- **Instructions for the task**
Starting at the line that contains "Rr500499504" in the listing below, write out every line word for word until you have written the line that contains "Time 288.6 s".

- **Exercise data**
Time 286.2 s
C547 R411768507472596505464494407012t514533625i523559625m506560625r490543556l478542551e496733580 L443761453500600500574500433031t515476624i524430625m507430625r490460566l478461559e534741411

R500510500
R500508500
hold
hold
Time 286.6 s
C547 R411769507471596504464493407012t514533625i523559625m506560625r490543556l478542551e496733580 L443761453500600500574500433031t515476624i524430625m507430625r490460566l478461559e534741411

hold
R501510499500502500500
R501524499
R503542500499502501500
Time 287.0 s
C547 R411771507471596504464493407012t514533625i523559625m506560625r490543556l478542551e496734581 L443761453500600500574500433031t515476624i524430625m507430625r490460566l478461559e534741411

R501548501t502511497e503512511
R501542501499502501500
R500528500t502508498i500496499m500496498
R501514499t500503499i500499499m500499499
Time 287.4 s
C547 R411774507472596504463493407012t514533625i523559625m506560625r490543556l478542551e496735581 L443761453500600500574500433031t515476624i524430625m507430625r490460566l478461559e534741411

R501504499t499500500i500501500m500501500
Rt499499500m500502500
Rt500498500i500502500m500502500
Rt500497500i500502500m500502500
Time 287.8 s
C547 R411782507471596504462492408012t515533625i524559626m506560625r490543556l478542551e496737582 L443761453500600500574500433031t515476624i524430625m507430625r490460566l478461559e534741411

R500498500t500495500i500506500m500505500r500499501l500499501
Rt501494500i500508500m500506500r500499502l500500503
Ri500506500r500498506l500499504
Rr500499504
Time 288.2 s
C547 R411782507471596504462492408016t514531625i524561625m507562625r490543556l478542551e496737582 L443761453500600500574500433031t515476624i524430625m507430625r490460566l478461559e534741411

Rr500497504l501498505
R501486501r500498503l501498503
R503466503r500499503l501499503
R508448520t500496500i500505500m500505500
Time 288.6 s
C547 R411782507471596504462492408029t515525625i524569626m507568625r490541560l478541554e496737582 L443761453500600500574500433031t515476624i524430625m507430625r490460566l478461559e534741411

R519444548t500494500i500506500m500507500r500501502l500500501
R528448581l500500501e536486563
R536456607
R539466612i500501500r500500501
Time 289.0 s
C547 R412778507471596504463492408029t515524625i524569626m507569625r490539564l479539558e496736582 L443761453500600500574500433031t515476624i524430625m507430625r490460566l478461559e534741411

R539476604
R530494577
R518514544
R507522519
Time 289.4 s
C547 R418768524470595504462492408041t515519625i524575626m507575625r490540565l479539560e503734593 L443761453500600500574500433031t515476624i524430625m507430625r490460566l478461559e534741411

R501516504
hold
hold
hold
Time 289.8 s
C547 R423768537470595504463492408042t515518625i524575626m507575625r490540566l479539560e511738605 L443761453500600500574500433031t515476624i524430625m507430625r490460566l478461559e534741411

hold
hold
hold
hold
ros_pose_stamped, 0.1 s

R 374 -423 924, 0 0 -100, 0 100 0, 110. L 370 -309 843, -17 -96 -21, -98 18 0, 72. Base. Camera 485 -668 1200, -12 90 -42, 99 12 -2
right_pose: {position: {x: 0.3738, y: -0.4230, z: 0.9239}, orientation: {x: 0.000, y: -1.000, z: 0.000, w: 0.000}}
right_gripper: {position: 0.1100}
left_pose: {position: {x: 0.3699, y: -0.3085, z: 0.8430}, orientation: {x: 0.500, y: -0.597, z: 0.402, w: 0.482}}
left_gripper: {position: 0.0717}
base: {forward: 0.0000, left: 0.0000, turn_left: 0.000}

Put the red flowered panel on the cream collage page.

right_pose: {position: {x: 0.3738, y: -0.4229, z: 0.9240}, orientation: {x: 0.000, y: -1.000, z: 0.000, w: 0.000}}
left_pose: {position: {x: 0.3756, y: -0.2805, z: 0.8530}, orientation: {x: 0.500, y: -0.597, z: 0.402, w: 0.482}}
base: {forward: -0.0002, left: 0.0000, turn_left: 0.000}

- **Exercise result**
Rr500499504
Time 288.2 s
C547 R411782507471596504462492408016t514531625i524561625m507562625r490543556l478542551e496737582 L443761453500600500574500433031t515476624i524430625m507430625r490460566l478461559e534741411

Rr500497504l501498505
R501486501r500498503l501498503
R503466503r500499503l501499503
R508448520t500496500i500505500m500505500
Time 288.6 s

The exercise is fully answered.